In a professional setting we can ignore the opinions of others and generally just push through with tunnel vision to get a goal accomplished.  In doing so we step on toes and show a measure of disrespect.  Although most will not admit to it, but there is a personal connection, a personal feeling of hurt, pain or rejection.

 

Business is business but under it all it is personal.

 

Not too long ago I wrote a blog titled Six Steps For a Genuine Apology and oh look – a handy link so you can go read it!

 

Knowing that you need to, want to and how to apologize is a major step; but a lot of people get bound up by the passage of time.  That is what really starts to scare them.

 

How can I possibly approach them now to apologize?

 

Easy – show up.

 

The biggest cop out is to text someone.  Bad, bad, BAD!  It is like you are saying, “this has been bugging me so I thought I should say I’m sorry but I’m not really sorry enough to actually talk to you.”  Wrong, wrong, wrong.

 

Email isn’t much better, although sometimes it is the only way due to actual distance.  It isn’t like you can hop on a plane and travel across the country to show up on their doorstep.  However if distance is an issue a phone call would be much preferable.

 

Hey, it takes guts to pick up that phone but it also lets the other person HEAR the sincerity in your voice.  The written word can always be misconstrued.  Think about caps lock – most of the time it means you are yelling at someone.  You certainly do not want someone to think you are yelling an apology.  Poor form.

 

Pick up the dang phone.  Swallow your pride and remember the reason for the call.  An apology is needed and you need to deliver it.

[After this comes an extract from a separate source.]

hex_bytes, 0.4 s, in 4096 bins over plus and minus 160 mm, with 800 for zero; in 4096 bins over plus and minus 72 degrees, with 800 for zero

Don’t try to avoid the in person delivery by trying to buy your way out of it.  Sending flowers or gifts is a cop out if that is your only method.  Something in addition to the personal apology is a completely different story, but it is not to be used in place of the real thing.  Almost every woman I know hates to get flowers as an apology, we all feel it is a cop out like he is saying, “Here, look at something pretty and forget that I was a butthead” – but getting them because it is Tuesday, now that is a whole different story!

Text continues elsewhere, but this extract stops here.